Aber Moment, erklärt dieser Text nicht gerade doch, besonders perfide, bestimmte Stimmen sollten nicht gehört werden?
Selbst totalitär
Nein, er steuert nur auf ein Argument zu, warum diese spezielle Kritik höchst kritikwürdig ist: Die Kritik ist nicht nur nicht analytisch, analytische Kritik wird auch einfach ausgeblendet. Die anderen, die all das mit der Gefahr und der Angst für bare Münze nehmen, die soll man in der Karikatur für Untertanen halten. Solchen wird allgemein und historisch bedingt speziell in Deutschland Kadavergehorsam nachgesagt, Dummheit und Lust am Beherrschtwerden. Als gäbe es in Kultur, Politik und – ja – Medien nicht zahlreiche Stimmen, die gleichfalls Kritik am politischen Handeln auf Länder- und Bundesebene üben.

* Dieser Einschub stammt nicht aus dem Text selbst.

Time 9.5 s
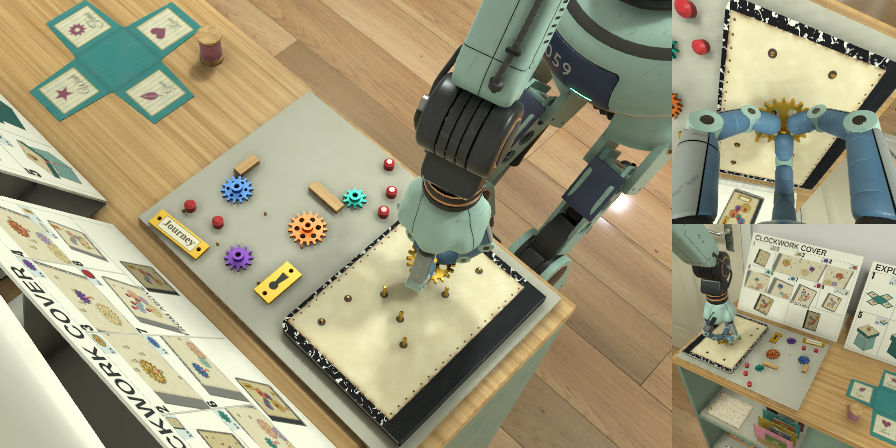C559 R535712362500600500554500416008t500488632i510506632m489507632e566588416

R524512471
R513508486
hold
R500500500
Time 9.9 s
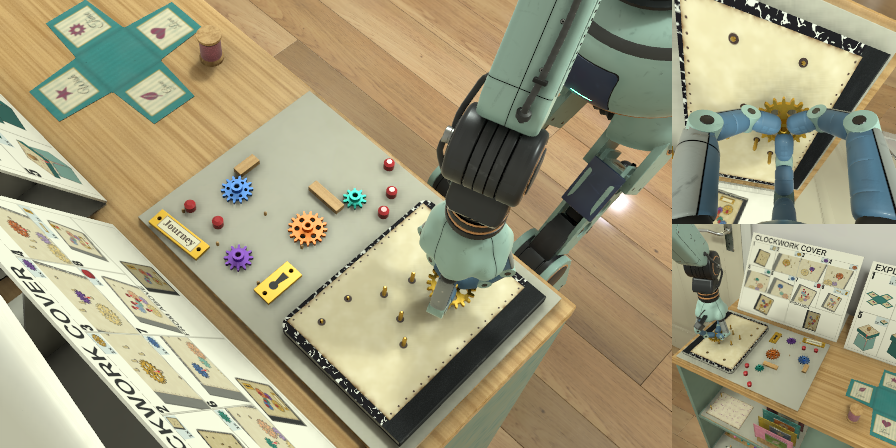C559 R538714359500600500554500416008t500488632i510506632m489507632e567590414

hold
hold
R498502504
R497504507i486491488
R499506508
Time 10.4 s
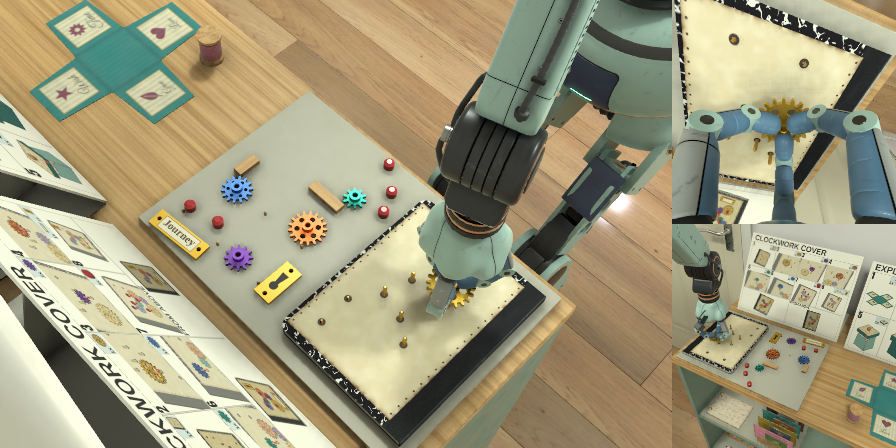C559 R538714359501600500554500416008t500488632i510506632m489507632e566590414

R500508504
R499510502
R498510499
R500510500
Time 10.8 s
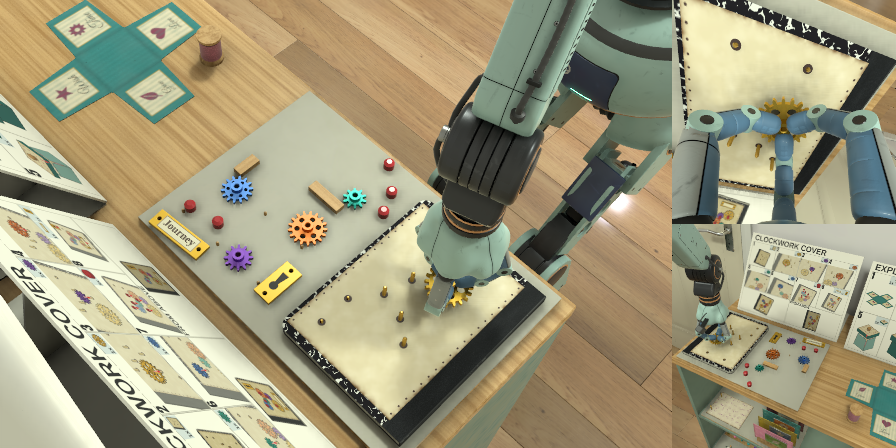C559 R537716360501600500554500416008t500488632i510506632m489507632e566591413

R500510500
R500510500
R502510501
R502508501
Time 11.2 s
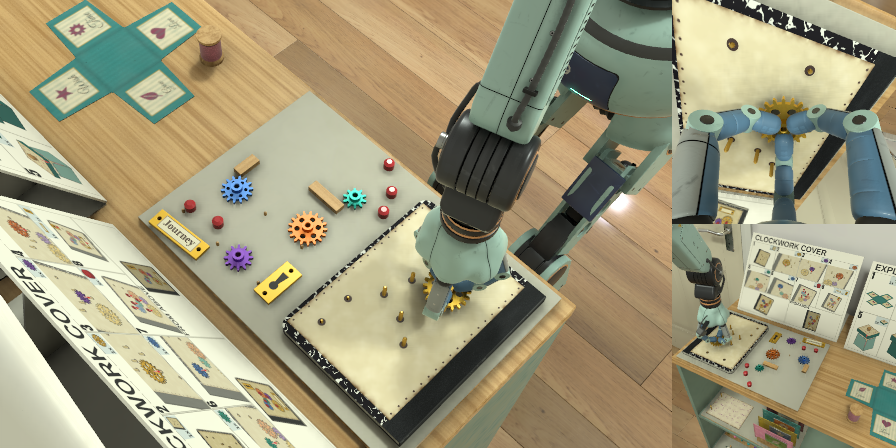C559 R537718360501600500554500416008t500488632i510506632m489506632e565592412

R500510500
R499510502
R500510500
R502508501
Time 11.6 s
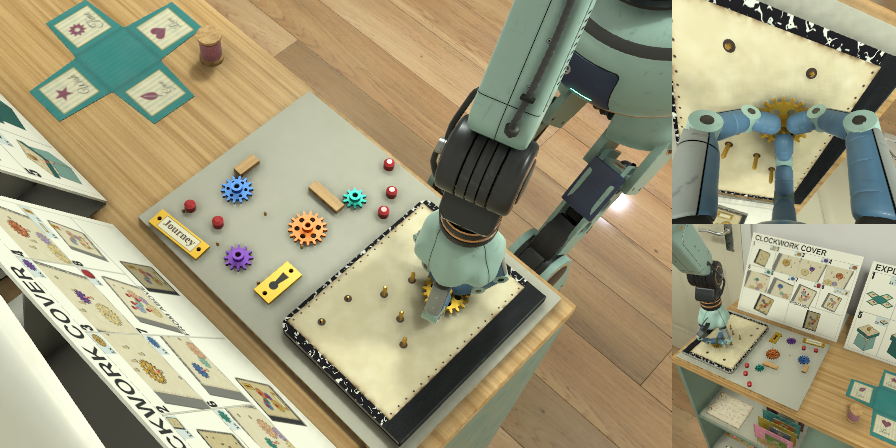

Das ist nicht nur unsolidarisch gegenüber den Toten, den Leidenden und Trauernden. Es ist auch unsolidarisch gegenüber all jenen, die substanziell kritisieren. Mehr noch: Es ist demagogisch und, indem es Totalitarismus behauptet, wo eigentlich nur gesellschaftlicher Konsens herrscht (dass dieses Virus gefährlich ist), selbst totalitär.
Wer all die Stimmen einfach ausblendet, die differenziert und dadurch nicht weniger heftig die Vorfahrt für die Wirtschaft, die Nichtbeachtung der Marginalisierten, von Kindern und psychisch Kranken und nicht zuletzt die völlige Ignoranz gegenüber Kunst und Kultur kritisieren, handelt nicht nur gedankenlos. Er will offensichtlich auch jene Positionen beschädigen, die anders und anderes kritisieren als er selbst. Das aber ist das – sorry to say – Playbook des Faschismus in der Opposition.
Eitelkeit und eine gewisse esoterische Verblendung
Damit ist das alles auch anschlussfähig an die Diktatur-Behauptung der Querdenkerinnen und stellt sich unweigerlich in ihren Kontext. Um Beifall von rechts zu vermeiden, muss das Theater leer sein? Well, vielleicht sollte man auch einfach auf der Bühne eines YouTube-Videos keinen menschenverachtenden Mist labern. Der Beifall ertönt, weil es keine Differenzierung gibt, keine Anerkennung von Leid und der regierungskritischen Leistung anderer. Das Gros der Videos ist in seiner Unschärfe und in seinem polemischen Ausblenden der Opfer wie gemacht für Resonanz im (rechten) Todeskult, wonach halt überlebt, wer sich sorgsam stählt und pflegt und eben lebensfähig ist. Und was in den Videos sonst noch zu sehen ist, ist Eitelkeit und eine gewisse esoterische Verblendung.
Es gehört nun auch zur Form dieser Kritik, dass sie Gegenrede als Bestätigung ihrer These liest: "Seht Ihr, abweichende Meinungen sollen wirklich mundtot gemacht werden!" Oder auch: "Die Aufregung zeigt, dass sie einen wunden Punkt getroffen haben."
Nope, sie zeigt nur, dass man allein dort hart in der Sache streiten kann, wo überhaupt erst Einigkeit über die Faktenlage herrscht. Ist das nicht gegeben, braucht diese neue Form der Kritik auch eine neue Form der Gegenrede. Wenn gesagt wird, man wolle die Diskussion öffnen und verbreitern, muss die Antwort lauten: So nicht mit uns! Der ritualisierte Aushandlungsprozess, Rede – Gegenrede – Wahrheit in der Mitte, ist hier nun so tot, wie er es etwa bei Sprechversuchen mit Nazis schon immer war.
Dass das nicht bedeutet, dass alle querdenkenden Schauspielerinnen Nazis oder Esoteriker sind: Himmel hilf, dass sie’s verstehen.